Study on solar radiation transfer model of double skin façade with spray aerosol

Spraying droplets into the cavity of the double skin façade can improve its thermal performance. However, the spray system is opened, the mist droplets (aerosols) dispersed in the cavity alter the transmission mechanism of solar radiation through the double skin façade. This study develops a solar radiation transfer model for double skin facade with spray aerosol based on the Mie scattering theory and the net radiation method. The model calculates the transmittance, reflectance, and absorptance of the double skin façade with spray aerosol. Experimental validation shows good agreement with the model, with a maximum error of approximately 11.2 % for solar heat gain. Additionally, this study examines key factors that influence the optical properties of the double skin facade with spray aerosol, including aerosol particle number concentration, average radius, cavity distance, and incidence angle.
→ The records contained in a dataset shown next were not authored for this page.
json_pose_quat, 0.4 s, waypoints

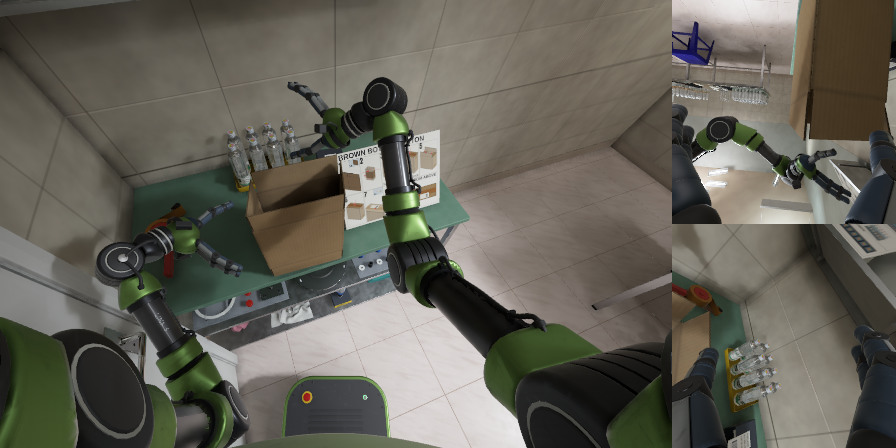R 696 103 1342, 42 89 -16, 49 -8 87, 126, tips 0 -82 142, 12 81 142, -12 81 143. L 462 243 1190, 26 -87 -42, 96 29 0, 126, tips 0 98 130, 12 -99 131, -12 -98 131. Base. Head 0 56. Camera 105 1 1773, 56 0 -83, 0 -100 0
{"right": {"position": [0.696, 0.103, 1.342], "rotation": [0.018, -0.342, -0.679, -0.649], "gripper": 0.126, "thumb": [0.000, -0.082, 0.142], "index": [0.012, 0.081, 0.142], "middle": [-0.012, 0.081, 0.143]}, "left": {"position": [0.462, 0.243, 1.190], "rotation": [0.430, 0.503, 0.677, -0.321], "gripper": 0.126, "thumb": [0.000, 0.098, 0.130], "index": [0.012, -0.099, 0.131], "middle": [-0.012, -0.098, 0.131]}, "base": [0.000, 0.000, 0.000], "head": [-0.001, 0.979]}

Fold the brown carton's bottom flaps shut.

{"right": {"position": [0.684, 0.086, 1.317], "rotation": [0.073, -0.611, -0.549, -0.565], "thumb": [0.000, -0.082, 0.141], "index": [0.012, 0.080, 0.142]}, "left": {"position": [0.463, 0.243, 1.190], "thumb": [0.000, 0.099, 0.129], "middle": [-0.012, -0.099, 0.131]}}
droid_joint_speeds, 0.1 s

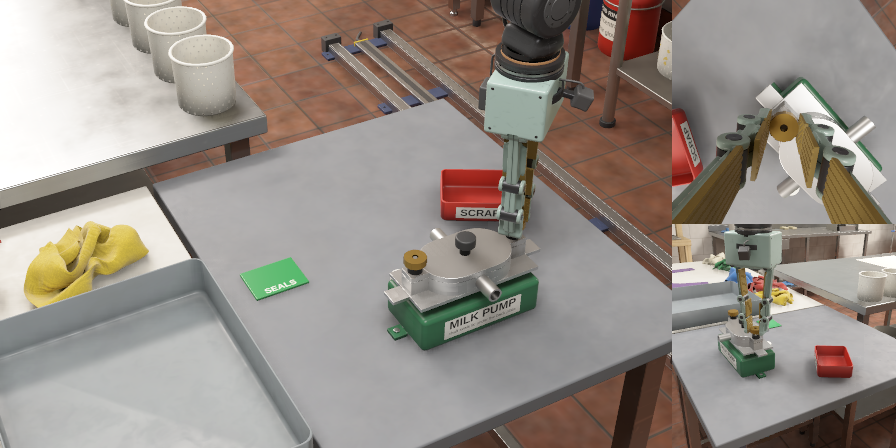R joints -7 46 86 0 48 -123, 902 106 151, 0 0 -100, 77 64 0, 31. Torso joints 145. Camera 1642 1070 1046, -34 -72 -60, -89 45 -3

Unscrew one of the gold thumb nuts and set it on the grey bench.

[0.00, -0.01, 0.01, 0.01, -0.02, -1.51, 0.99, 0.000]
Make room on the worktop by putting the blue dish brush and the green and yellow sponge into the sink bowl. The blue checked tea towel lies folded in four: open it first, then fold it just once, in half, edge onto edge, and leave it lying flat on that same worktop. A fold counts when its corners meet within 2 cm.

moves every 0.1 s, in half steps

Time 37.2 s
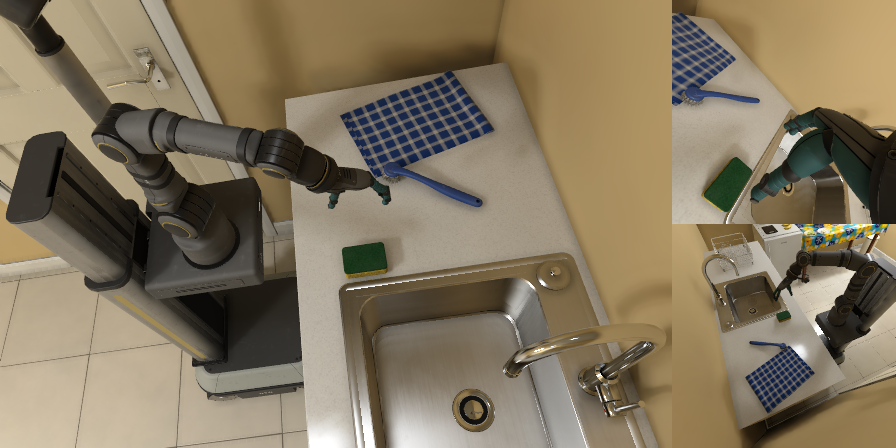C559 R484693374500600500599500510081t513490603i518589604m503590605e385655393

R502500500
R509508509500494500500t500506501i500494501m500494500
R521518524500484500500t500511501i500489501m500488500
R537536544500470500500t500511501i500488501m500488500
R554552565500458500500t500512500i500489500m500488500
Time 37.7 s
The results indicate that total transmittance decreases as aerosol concentration and average radius increase. However, when the concentration exceeds 600 particles/cm³ and the average radius exceeds 15 μm, the reduction in transmittance becomes less pronounced. Changes in cavity distance and incidence angle have a minimal effect on transmittance at high aerosol concentrations. By controlling aerosol concentration and average radius, solar heat gain can be effectively reduced. The model accurately describes solar radiation transmission in real conditions, helping assess the optical and thermal properties of double skin façades with spray aerosol.